I have a dataset stored in a (10000, 15)
numpy array. Columns [1, 5, 6, 7, 8, 9, 13, 14]
are all categorical, while the rest are numerical data. I need to change the categorical data to numerical to be able to use it in the models (using sklearn).
I have attempted to use OneHotEncoder from the sklearn.preprocessing library,
# train = subset of data used for training, shape (7000, 15)
cat_columns = [1, 5, 6, 7, 8, 9, 13, 14]
ohe = OneHotEncoder(sparse_output=False)
train_encoded = ohe.fit_transform(train[:, cat_columns)
train[:, cat_columns] = train_encoded
Unfortunately, this doesn't work because the data changes shape after being encoded.
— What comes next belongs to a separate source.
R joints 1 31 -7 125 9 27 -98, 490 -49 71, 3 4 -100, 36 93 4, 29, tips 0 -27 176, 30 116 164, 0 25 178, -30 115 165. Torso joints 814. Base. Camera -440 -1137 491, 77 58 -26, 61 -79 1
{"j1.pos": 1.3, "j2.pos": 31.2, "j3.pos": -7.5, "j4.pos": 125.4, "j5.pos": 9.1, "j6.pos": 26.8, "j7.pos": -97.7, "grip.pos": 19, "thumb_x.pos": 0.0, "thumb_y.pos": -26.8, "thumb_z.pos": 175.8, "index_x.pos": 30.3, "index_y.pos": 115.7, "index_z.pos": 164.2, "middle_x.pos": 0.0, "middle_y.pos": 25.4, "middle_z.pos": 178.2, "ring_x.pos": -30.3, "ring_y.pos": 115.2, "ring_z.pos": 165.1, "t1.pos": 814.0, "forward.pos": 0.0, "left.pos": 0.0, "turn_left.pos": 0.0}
I would appreciate any suggestions on how to turn this categorical data into numerical.
Here is an example of the first 3 rows of data, the last feature is what will be split off and predicted later on.
[['39' 'State-gov' '77516' 'Bachelors' '13' 'Never-married'
'Adm-clerical' 'Not-in-family' 'White' 'Male' '2174' '0' '40'
'United-States' '<=50K']
['50' 'Self-emp-not-inc' '83311' 'Bachelors' '13' 'Married-civ-spouse'
'Exec-managerial' 'Husband' 'White' 'Male' '0' '0' '13' 'United-States'
'<=50K']
['38' 'Private' '215646' 'HS-grad' '9' 'Divorced' 'Handlers-cleaners'
'Not-in-family' 'White' 'Male' '0' '0' '40' 'United-States' '<=50K']
]